Consciousness, or the brain-mind, is also very complex - allowing for different sorts of experience of self-in-the-world, as Julian Jaymes, for
example, believed, the ancients may have experienced their "daimons", or their own unconscious, as a 'guide' to their self-in-action. Plato, of
course, claimed to be such a person; and many today look upon this ancient way of knowing as if it were superior to the theoretic-empirical mission of
science, which is the only form of knowing which can build up a material world that is worth living in i.e. understanding so that we can better live
with it.
It was by killing, to put it bluntly, this idea of "magic" and the mysterious, that mankind has moved to an even higher-plane of existence:
understanding that what was earlier experienced as "mystical", and subject to something we termed "gods", was, and is, and has always been, an
expression of the dynamical configuration's that emerge between brains-in-interaction - brains that map one another's self-other relations, so that
a common 'attractor', or common organizing vector, can be recognized as the 'other-side' of the self-organizing process which occurs through
matter: in other words, the SINK which guides the flowing of energy within the physical world (the relations between self and other).

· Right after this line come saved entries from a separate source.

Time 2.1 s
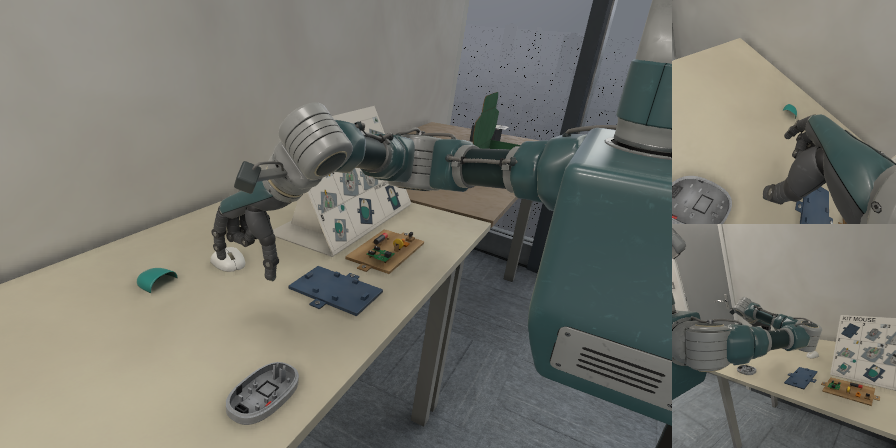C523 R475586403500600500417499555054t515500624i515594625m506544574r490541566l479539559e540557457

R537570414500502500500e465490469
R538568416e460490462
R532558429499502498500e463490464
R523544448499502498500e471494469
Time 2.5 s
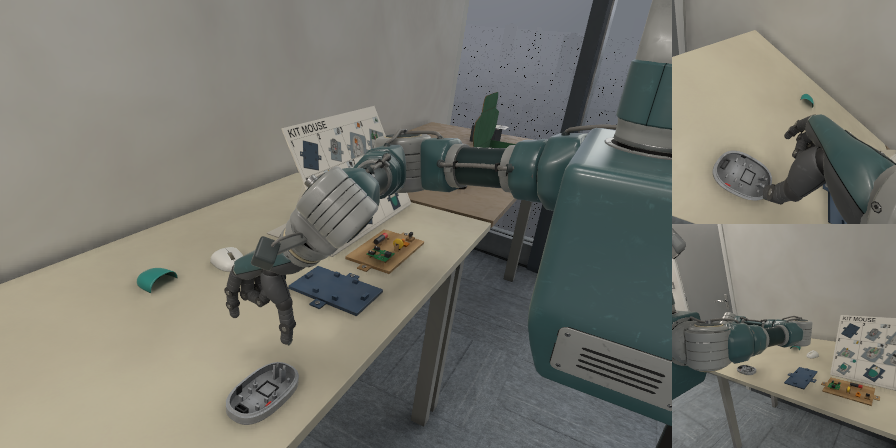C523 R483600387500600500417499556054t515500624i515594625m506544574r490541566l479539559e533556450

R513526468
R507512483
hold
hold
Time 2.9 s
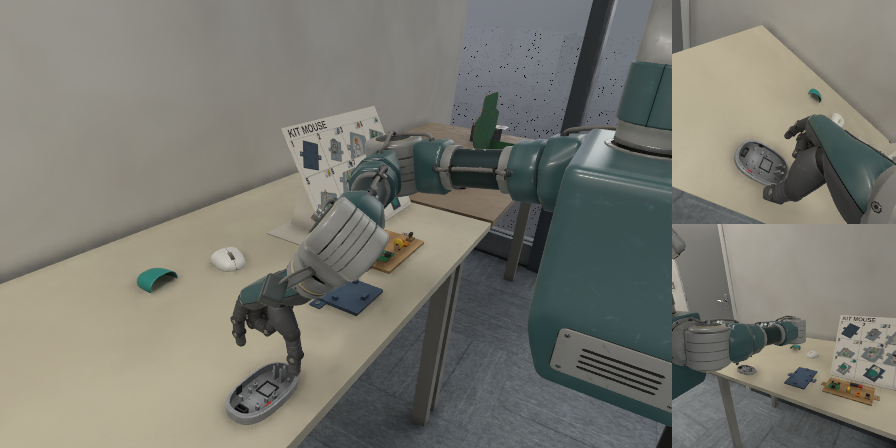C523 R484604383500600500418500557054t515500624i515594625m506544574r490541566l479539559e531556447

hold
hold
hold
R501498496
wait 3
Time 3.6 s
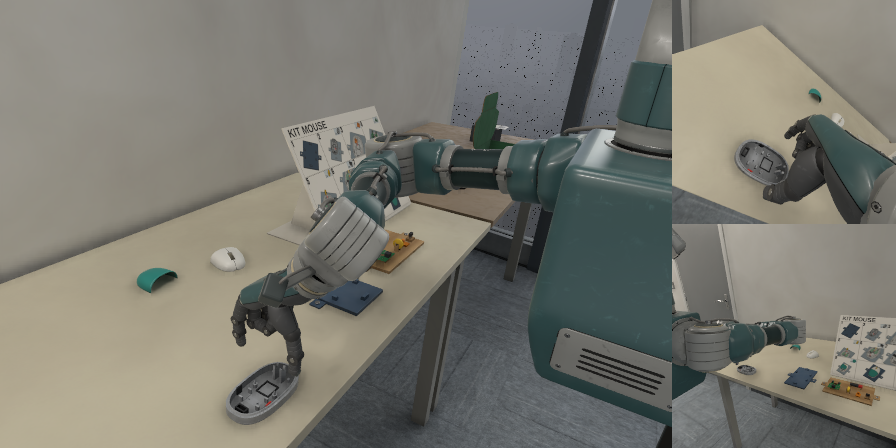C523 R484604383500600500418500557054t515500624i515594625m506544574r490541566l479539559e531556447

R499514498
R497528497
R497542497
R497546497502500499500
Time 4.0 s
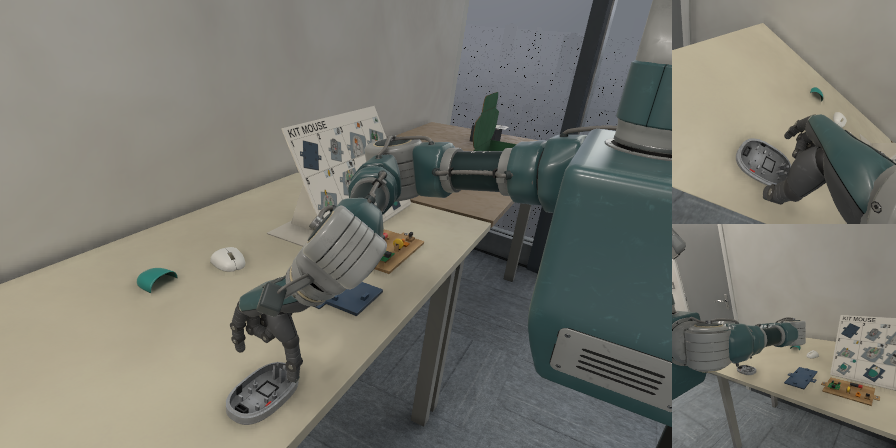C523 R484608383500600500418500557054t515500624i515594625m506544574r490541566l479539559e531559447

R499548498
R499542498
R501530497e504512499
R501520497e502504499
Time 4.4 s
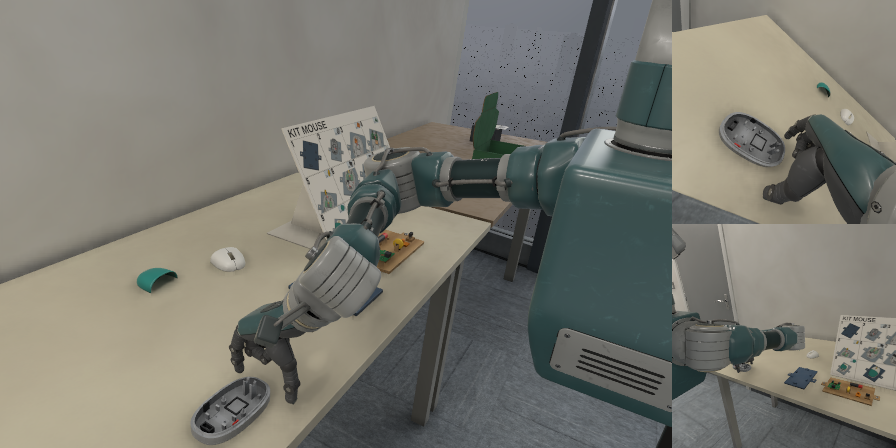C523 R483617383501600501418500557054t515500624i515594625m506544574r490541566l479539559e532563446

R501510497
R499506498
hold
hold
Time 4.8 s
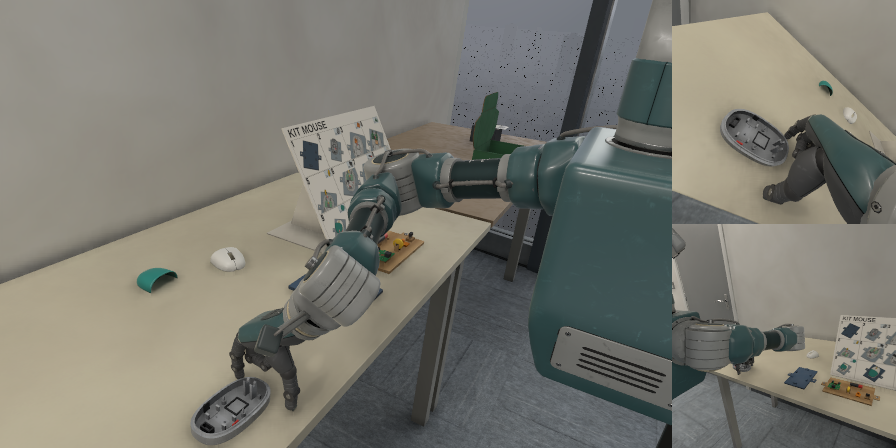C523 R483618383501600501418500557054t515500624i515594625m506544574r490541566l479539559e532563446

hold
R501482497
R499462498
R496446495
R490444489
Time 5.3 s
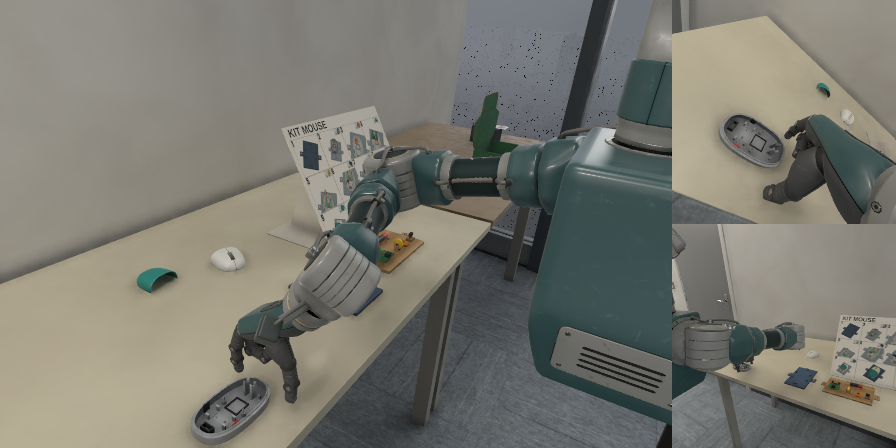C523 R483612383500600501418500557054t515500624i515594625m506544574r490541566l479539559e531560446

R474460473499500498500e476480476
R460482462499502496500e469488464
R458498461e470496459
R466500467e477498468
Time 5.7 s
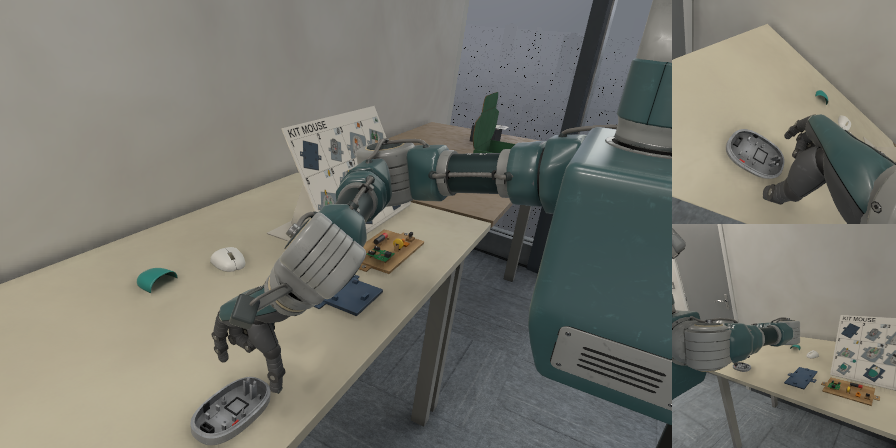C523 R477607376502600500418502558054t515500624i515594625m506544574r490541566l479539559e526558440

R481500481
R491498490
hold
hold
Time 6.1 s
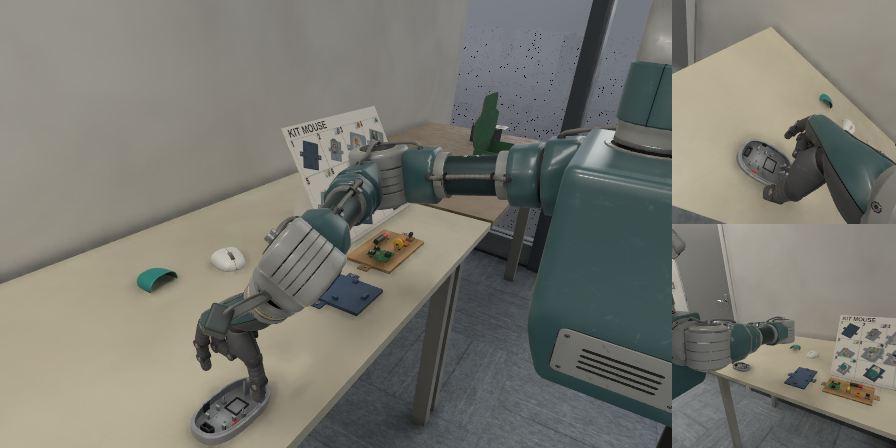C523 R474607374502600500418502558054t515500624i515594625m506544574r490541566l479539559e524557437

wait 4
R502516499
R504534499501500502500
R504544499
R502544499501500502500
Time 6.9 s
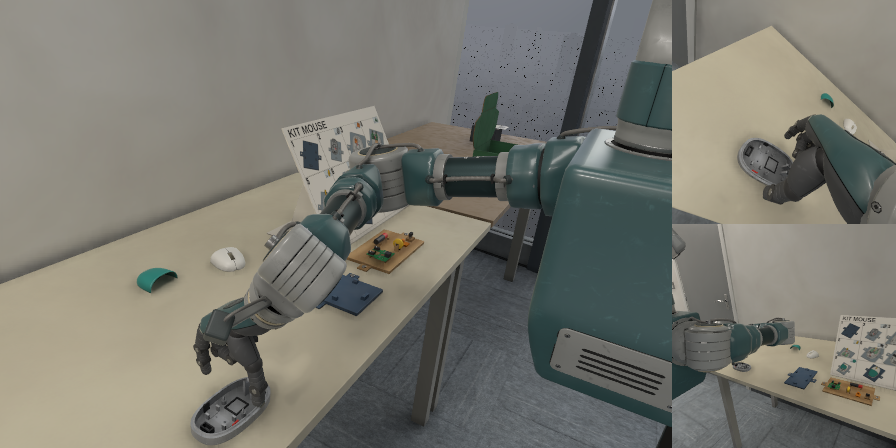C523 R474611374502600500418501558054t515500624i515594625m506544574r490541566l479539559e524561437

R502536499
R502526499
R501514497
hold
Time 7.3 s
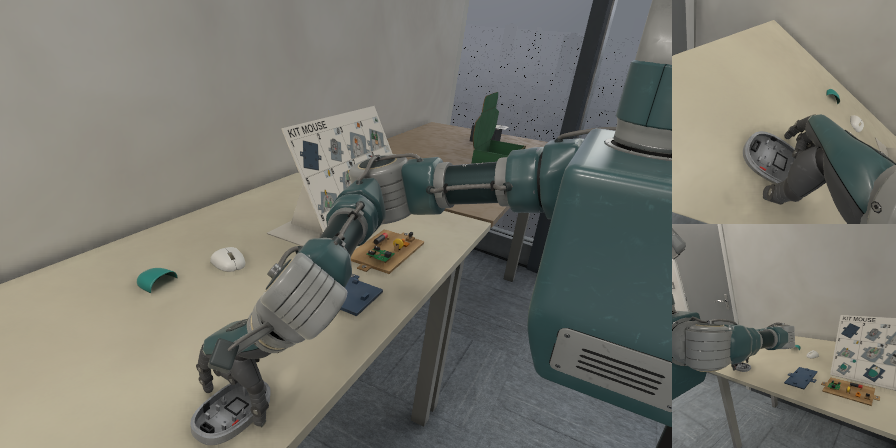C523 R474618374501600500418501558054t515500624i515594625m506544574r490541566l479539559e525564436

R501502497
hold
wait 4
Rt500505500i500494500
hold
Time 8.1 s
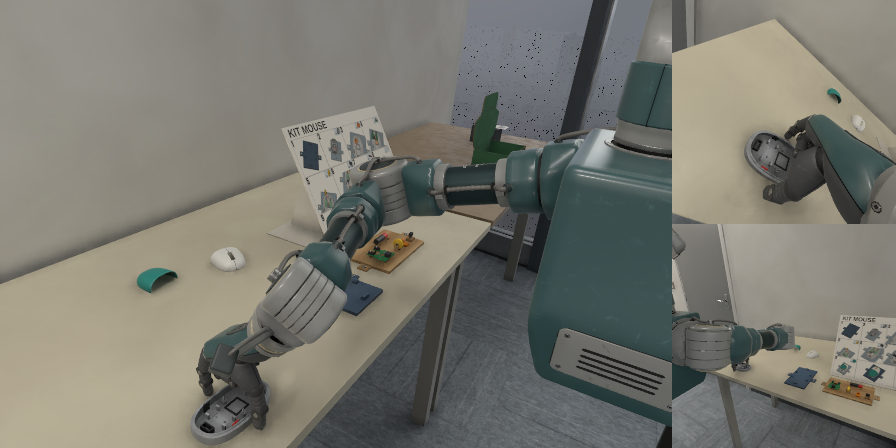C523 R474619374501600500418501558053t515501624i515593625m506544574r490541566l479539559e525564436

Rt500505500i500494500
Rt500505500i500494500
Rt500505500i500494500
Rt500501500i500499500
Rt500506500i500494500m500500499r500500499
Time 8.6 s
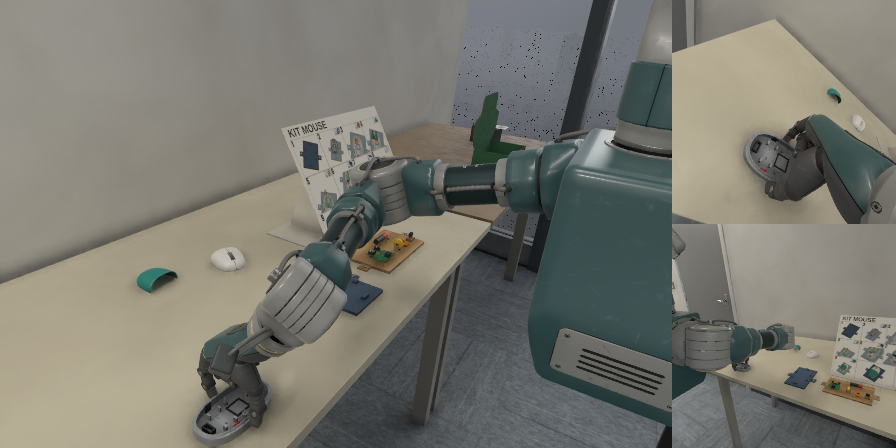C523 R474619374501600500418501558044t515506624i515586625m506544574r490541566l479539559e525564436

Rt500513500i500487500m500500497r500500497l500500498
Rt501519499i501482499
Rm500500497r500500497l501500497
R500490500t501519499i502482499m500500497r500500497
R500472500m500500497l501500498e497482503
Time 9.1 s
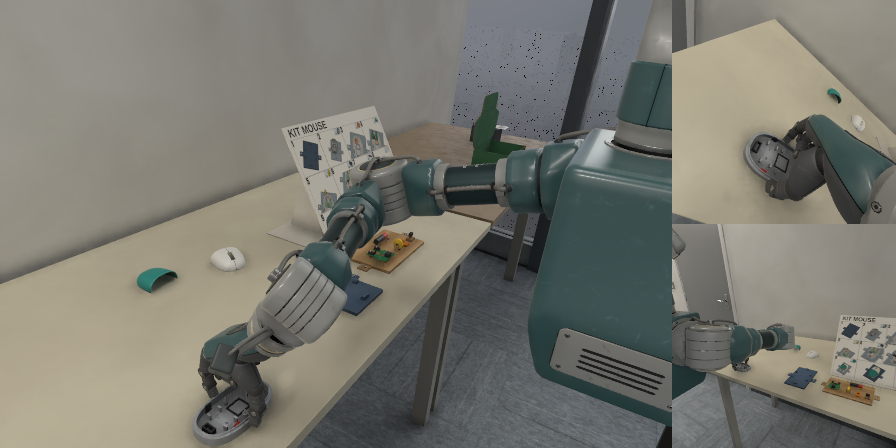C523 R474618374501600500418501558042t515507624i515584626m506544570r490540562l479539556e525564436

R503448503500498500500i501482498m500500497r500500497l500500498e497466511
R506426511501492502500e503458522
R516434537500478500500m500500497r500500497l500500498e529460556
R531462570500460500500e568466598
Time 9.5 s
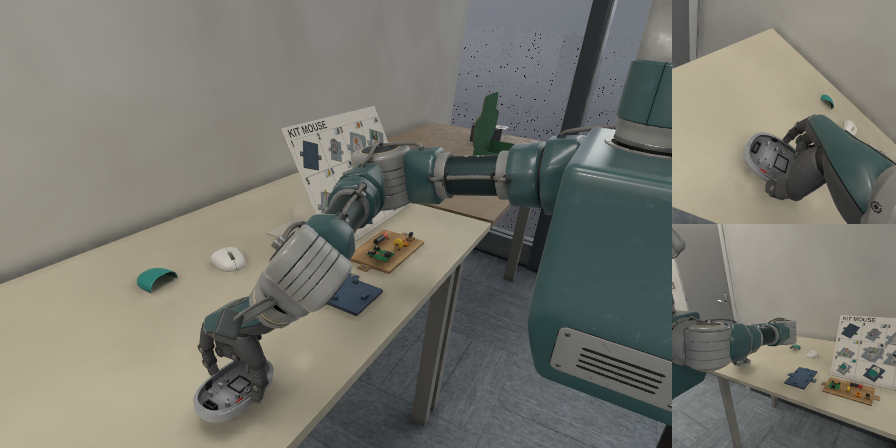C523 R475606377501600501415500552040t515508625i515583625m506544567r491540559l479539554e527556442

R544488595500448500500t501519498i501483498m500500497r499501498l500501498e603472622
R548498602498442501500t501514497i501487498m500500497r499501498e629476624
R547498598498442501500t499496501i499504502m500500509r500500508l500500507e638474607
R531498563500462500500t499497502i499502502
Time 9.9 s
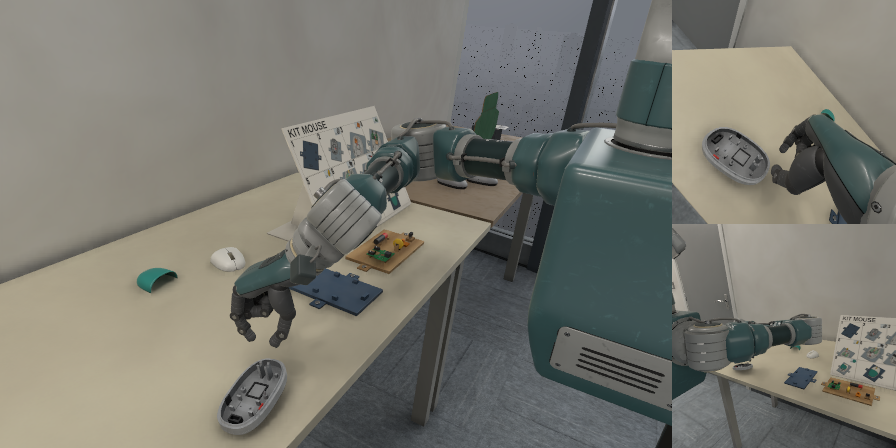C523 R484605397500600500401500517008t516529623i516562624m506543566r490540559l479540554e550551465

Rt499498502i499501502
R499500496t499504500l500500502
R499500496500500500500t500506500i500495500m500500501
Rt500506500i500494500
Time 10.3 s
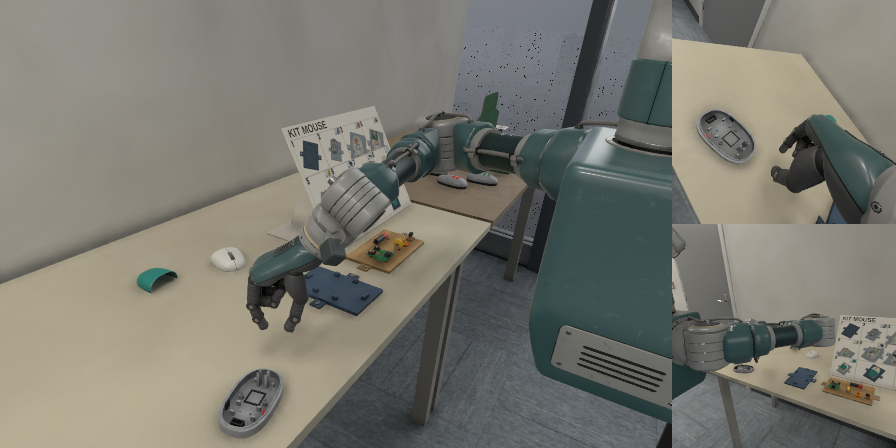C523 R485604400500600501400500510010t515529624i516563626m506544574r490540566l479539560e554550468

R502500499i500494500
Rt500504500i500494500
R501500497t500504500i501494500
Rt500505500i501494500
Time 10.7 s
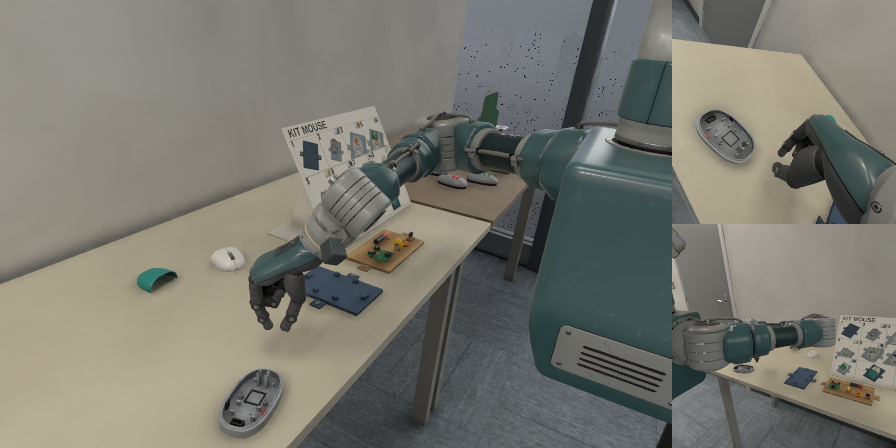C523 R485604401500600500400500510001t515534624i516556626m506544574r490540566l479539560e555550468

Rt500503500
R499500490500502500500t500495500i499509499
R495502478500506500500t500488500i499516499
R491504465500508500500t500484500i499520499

This is not, however, an independently existing, external element: since dynamical processes in the material world are based in symmetry and entropy -
or ordered and disordered matter - the "sink" constitutes the Whole that the Parts move towards. The Parts, in moving in a particular direction, do
so because of the wider-world, or the ecology, which has acted upon the structuring of your brain-body since you were born.
Thus, probability, or Bayesian probability, underlies every single instant of your experience. The cells within you move along the 'path of least
resistance' towards that which your body considers "coherent" in terms of the functional/motivational needs of the moment, as it relates to the
environmental affordances around you.
Perfectly understandable all this is.
I'm pretty sure George Lucas knows that Yoda is Hebrew for "to know". If knowing can be "computed" on the inside, as a relational mode of
attuning-to, as expressed so well by the German biologist and philosopher Johann Von Goethe in his study of light and of organisms, it seems like true
knowledge is always about "connection" between subject and object.
But this isn't the point of this thread. My point is far more logical: why do you, or humans, trust themselves? Is it because of fear, and fear
cripples us? Is it because fear makes us angry? And anger, in making us feel strong, feels like a preferable emotion than to one which leaves us
feeling weak and small? Is it the thinking? The non-stop thinking? Or is the people we surround ourselves with? The "friends" which, only we could
get away from one another, would find happiness in another (and different) persons company?
Huddling as one group, and feeling strong because of it, is fine so long as you aren't hurting others. Yet, of course, much of modern human society
is built by a group-logic that turns people into inevitable enemies of one another, primarily because there is an antagonism against knowledge, and a
lack of awareness of, or appreciation of, the way knowledge controls feeling as much as it does believing. Good knowledge - good actions - really are
correlated with feelings of goodness - simply because what is "good" from the perspective of our body is achieving those states of teleodynamical
correlation which underlies the normal lifeworld of the human being.
There is only one truth, and it is the human truth: our bodily form and lived environments.